Ramos et al ^{Reference Ramos, St-André, Rey, Oraichi and Bérard1} report that the use of antidepressant medications by women during the first trimester of pregnancy is not associated with an increased risk for major congenital malformations in children. The authors have a good database to study this topic but have described and analysed it using a case–control framework. They assembled two cohorts, with and without exposure to antidepressants during pregnancy. They then observed the various outcomes in both groups. We calculated the relative risk (RR) for major congenital malformations following use of antidepressants during first trimester of pregnancy as 1.13 (95% CI 0.86–1.48) from their published data. Estimating such relative risk and population attributable risk (5.76%) would have bolstered their arguments, as a cohort design is superior to a case–control strategy.

However, we suggest caution in generalising these findings because of two important limitations that were not acknowledged in their paper. If antidepressants are associated with more spontaneous abortions and an increased number of minor congenital anomalies, their lack of association with major congenital anomalies will not imply safety. A previous meta-analysis of 3567 women established a significantly increased RR of 1.45 (95% CI 1.19–1.77) for spontaneous abortions following use of antidepressants during pregnancy. ^{Reference Hemels, Einarson, Koren, Lanctôt and Einarson2} Individual antidepressants such as selective serotonin reuptake inhibitors ^{Reference Pastuszak, Schick-Boschetto, Zuber, Feldkamp, Pinelli, Sihn, Donnenfeld, McCormack, Leen-Mitchell and Woodland3} and other newer antidepressants ^{Reference Djulus, Koren, Einarson, Wilton, Shakir, Diav-Citrin, Kennedy, Voyer Lavigne, De Santis and Einarson4,Reference Chun-Fai-Chan, Koren, Fayez, Kalra, Voyer-Lavigne, Boshier, Shakir and Einarson5} have led to more miscarriages when compared with unexposed control groups.

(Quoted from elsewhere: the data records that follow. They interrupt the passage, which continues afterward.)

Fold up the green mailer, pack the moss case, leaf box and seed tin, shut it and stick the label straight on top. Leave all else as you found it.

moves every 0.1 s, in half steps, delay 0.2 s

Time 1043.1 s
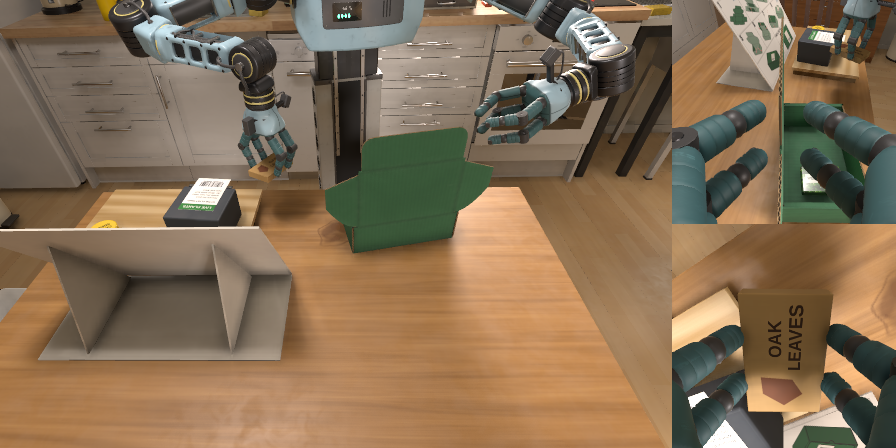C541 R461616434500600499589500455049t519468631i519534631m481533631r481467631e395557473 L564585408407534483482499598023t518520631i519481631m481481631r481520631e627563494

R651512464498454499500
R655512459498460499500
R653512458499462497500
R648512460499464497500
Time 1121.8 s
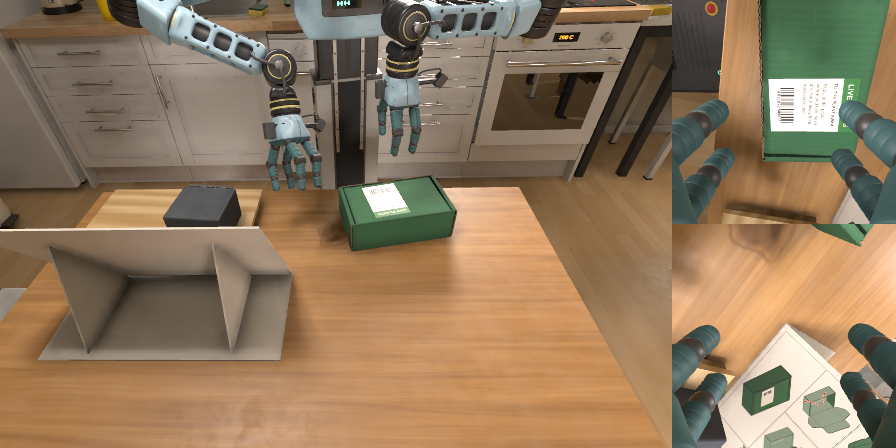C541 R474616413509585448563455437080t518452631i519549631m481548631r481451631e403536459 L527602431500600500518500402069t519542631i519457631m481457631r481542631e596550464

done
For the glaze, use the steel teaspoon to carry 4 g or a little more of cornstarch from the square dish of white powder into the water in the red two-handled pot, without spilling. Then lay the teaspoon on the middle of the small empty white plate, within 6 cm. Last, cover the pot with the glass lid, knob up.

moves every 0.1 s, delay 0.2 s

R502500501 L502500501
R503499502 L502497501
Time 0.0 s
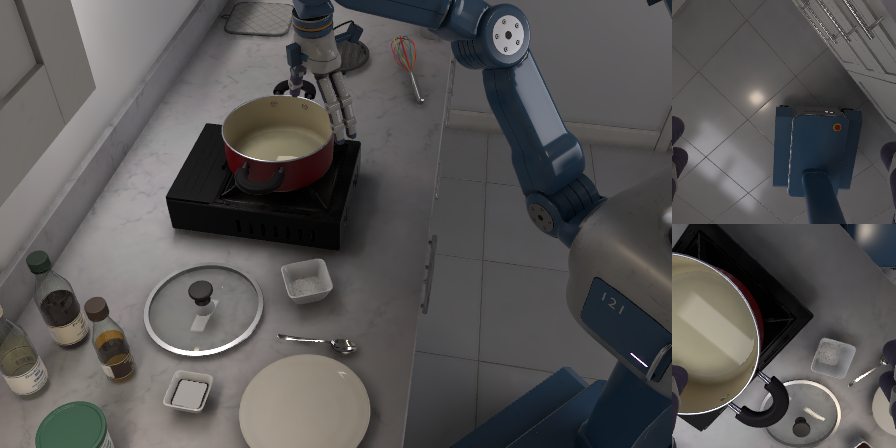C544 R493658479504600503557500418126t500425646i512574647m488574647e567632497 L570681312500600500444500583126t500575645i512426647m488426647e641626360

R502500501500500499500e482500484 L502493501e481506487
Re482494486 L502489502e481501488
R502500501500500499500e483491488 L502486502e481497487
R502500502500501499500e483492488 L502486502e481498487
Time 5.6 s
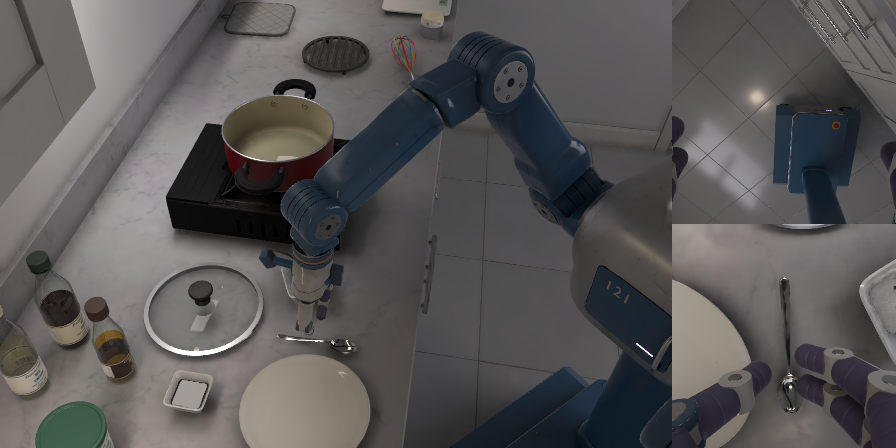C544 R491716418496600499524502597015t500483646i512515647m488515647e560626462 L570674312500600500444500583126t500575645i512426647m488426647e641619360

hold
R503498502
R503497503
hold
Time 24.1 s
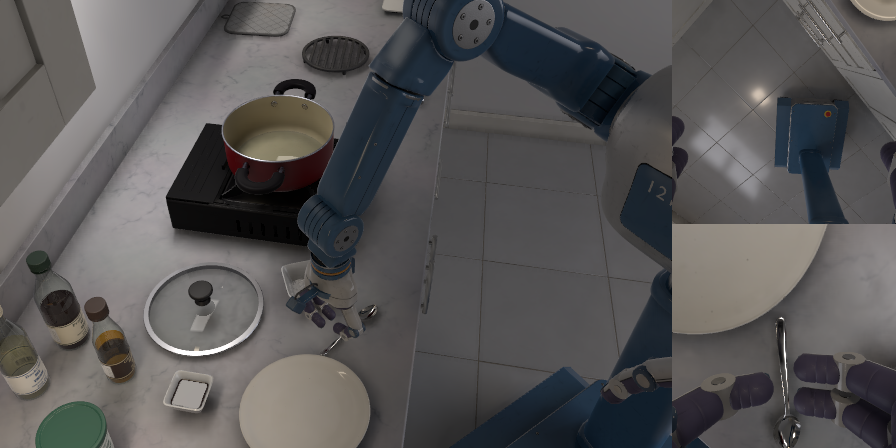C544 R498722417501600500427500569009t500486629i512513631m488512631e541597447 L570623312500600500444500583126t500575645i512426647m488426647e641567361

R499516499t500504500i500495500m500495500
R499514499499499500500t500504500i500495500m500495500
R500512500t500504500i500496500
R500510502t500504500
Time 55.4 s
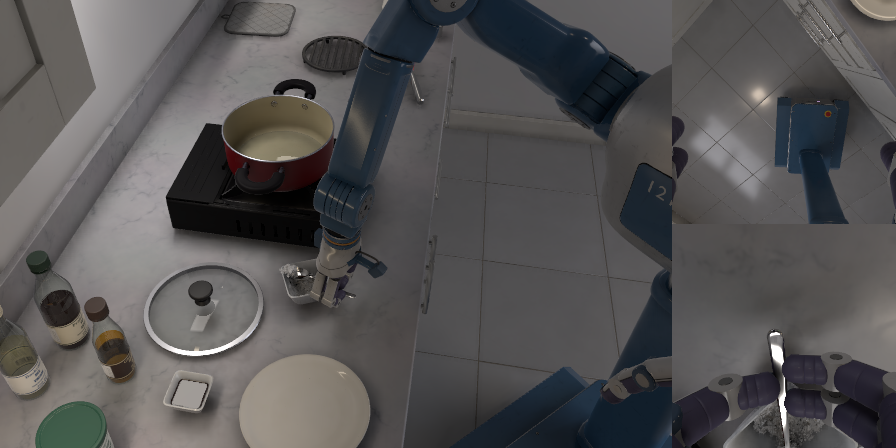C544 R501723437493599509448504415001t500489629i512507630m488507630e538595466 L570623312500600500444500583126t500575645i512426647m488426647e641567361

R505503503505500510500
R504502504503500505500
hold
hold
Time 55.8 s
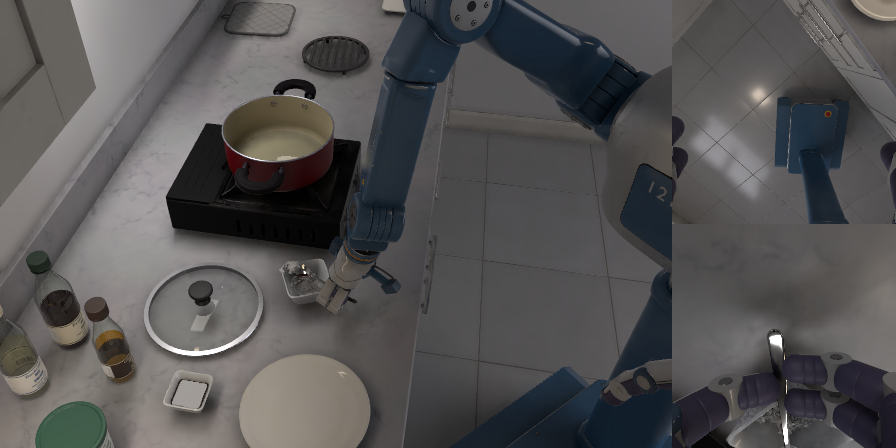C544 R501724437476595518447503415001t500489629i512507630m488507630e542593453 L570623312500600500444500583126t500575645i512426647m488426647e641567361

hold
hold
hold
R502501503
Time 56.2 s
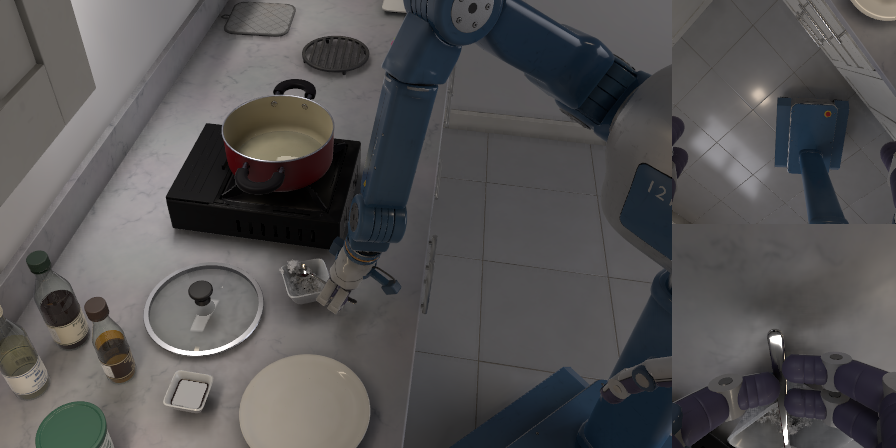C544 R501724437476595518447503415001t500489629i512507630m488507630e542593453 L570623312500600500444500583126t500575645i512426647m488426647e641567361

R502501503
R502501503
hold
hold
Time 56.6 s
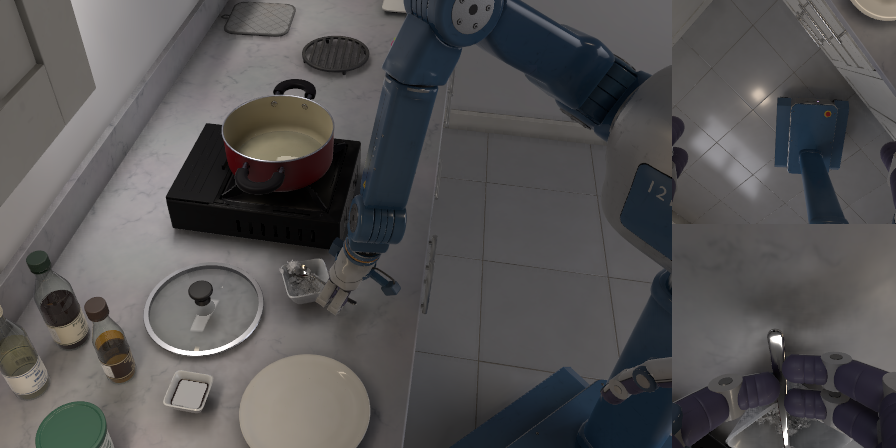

As Ramos et al have included exclusively women who had their pregnancies ending in delivery, they do not add any information regarding spontaneous abortions.

In another study of 482 pregnant women, ^{Reference Chambers, Johnson, Dick, Felix and Jones6} fluoxetine caused significantly more prematurity (RR=4.8, 95% CI 1.1–20.8), more admissions to special care nurseries (RR=2.6, 95% CI 1.1–6.9) and worse neonatal adaptation (RR=8.7, 95% CI 2.9–26.6) after adjusting for all potential confounders. A total of 15.5% of infants exposed to fluoxetine had three or more minor congenital anomalies compared with 6.5% of infants who were not exposed to fluoxetine (P=0.03). ^{Reference Chambers, Johnson, Dick, Felix and Jones6} However, Ramos et al excluded minor congenital anomalies during case ascertainment without any explicit justification. Absence of association between use of antidepressants and major congenital malformations will not make a clinician confident to continue antidepressants during the first trimester of pregnancy if there are concerns over spontaneous abortions, prematurity and minor congenital anomalies. Hence, we encourage cautious interpretation of these findings as well as judicious use of antidepressants for women of reproductive age.